Notice a trend here? I Escape and find myself in the arms of another man, then back to a temple and on and on. I was sure I had lost my mind. People were right! Cults would mess up your life. But what should I do? I remembered what it was like to die and take birth again and I made that promise to Krishna and, I was actually attracted to Krishna and Bhakti Yoga, the yoga of service and devotion. It was much like the Christianity I was raised with, except that this yoga cult knew who God was and described how He was blueish in color, wearing yellow garments with a peacock feather in his hair and fish earrings swinging from his ears. He plays a flute that charms and mesmerizes everyone who hears it. He has 64 wonderful qualities, four more than any other incarnation. Evidence proved that He was the Supreme Personality of Godhead! And He, Himself declared He was the source of everything to his dear friend and devotee, Arjuna. I was done for. I could never leave Him. But I wanted have some kind of normal life at the same time.

Colorado seemed like a good place to raise kids, so I stayed. As a single parent, I was pretty lucky. I got a good job as a secretary to the president of a bank, sent my daughter to a Montessori school and led a simple life. I visited the temple in Denver and even hosted a few devotees in my home from time to time as they traveled through. Simultaneously, I worked as a Resident Manager for the apartment community I lived in. I started my own wholesale food service business and was doing very well. Then the desire for a relationship struck again. I don’t think it every really goes away for a woman. This time I was looking for a husband and father for my child. I met a man who was friends with the devotees, but not in the movement himself, so I thought that would be a perfect balance. He was kind, we had mutual friends in Florida and it appeared he was at least favorable towards the Krishna movement. I married him, he adopted my daughter and together and we had a son.

He was a great father, but he was an ex-pharmacist with a drug problem. It didn’t seem to matter, however, as he was a responsible man and a good provider. He was working as a baker when we met, saying that baking was mixology, just as was pharmacy. Later he went back to pharmacy and worked as a hospital pharmacist, but after some time together, he didn’t want to hear about Krishna anymore. How could I not talk about truth and self realization? That was who I was! But apparently he only went to the temple because his good friends were there and because he liked the food. He didn’t really want to learn about KC (Krishna Chandra). I sorrowfully kept my mouth shut, but tried my best to convey truth to my children.

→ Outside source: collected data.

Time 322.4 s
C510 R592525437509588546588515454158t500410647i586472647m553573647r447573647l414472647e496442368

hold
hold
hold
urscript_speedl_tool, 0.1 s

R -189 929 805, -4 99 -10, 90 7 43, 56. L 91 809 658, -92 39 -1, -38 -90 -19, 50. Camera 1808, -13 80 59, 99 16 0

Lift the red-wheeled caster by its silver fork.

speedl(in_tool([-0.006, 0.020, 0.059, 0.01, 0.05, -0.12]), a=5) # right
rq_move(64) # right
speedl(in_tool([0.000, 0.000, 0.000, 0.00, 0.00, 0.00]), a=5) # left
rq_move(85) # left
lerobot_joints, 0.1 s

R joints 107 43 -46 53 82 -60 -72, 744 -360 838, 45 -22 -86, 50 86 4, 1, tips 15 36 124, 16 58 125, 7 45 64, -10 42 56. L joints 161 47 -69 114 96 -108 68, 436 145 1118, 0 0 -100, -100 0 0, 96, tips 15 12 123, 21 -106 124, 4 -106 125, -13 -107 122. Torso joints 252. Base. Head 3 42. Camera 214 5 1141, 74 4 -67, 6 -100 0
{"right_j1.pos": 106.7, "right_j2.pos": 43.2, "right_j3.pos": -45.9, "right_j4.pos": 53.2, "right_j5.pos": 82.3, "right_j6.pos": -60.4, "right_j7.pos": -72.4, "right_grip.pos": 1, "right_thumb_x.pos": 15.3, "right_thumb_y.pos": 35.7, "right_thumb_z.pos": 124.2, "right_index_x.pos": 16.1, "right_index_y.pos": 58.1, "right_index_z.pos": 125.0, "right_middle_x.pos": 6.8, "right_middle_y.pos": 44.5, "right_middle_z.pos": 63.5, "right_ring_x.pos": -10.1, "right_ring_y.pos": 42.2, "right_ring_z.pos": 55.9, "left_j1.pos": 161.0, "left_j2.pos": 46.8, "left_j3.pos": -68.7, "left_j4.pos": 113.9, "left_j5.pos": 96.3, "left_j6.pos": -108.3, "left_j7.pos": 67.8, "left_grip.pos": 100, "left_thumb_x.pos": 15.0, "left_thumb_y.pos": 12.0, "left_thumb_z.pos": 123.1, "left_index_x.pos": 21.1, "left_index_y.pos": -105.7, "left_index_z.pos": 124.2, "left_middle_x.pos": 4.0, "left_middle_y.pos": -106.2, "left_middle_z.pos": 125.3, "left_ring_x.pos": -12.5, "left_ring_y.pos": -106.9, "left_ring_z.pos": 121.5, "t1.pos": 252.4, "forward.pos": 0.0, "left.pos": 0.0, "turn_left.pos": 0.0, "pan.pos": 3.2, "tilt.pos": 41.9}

At this point it would seem I had completely forgotten about my promise in the womb, but I had not. It was always there in my mind. I camped a lot in those days, being so close to the beautiful Rocky Mountains. I set my tent up by a stream where I was not afraid to drink the cool, rushing, clear water in the creek just outside my tent. I collected wild strawberries and made a vow to identify at least one new herbal plant, either edible or medicinal, each time I camped. I discovered wild celery, lettuce substitutions, and herbs. I read that aspirin was made from a willow tree and if you chewed on a small branch it would relieve pain. I gave it a try and it worked. I would commune with nature in my own way and often think of the experience that started my journey. But things were different now and I was giving up my own desires for the responsibility of raising children and I loved my kids!